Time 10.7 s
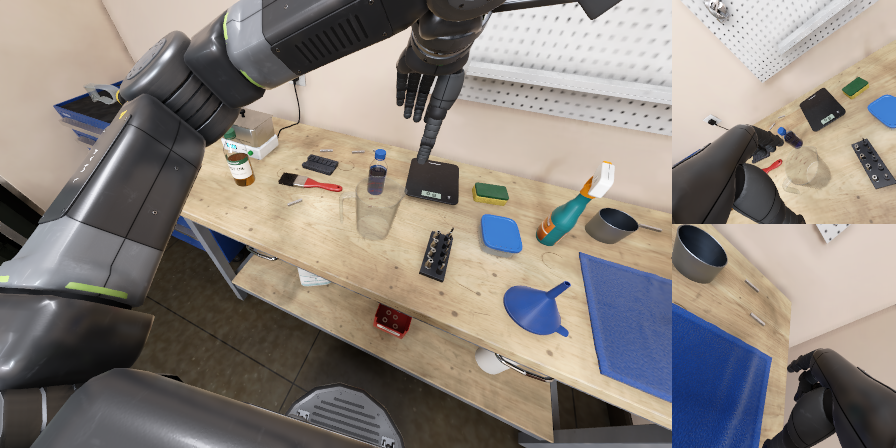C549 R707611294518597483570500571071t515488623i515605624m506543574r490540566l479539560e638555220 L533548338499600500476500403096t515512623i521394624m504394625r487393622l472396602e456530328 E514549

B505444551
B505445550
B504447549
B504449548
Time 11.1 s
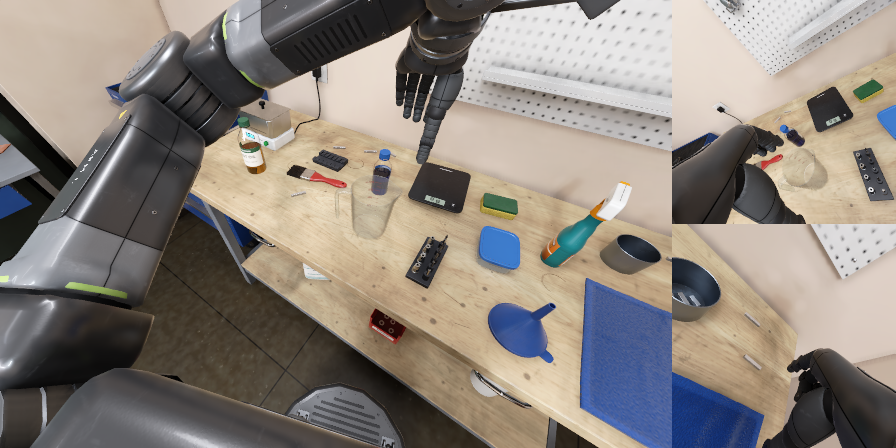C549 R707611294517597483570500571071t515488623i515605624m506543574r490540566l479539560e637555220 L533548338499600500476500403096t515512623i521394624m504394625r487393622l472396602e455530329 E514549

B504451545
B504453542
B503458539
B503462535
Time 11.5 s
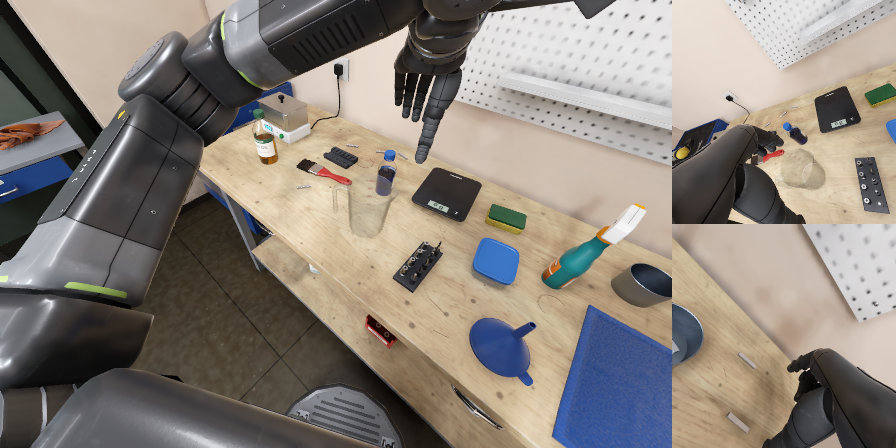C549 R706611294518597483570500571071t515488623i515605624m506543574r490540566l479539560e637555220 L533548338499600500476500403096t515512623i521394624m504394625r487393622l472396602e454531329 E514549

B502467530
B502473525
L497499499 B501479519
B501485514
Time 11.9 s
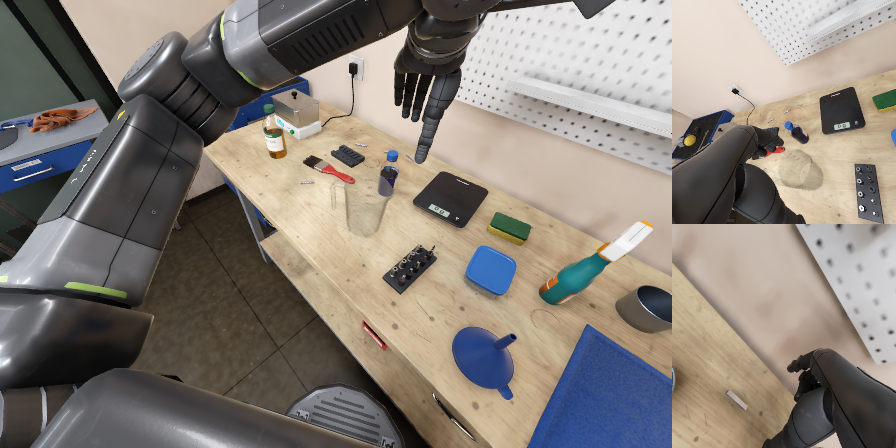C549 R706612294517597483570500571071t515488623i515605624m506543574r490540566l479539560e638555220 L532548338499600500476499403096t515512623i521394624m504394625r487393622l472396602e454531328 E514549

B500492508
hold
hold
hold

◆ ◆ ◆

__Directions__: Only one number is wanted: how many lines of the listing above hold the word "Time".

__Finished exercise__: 4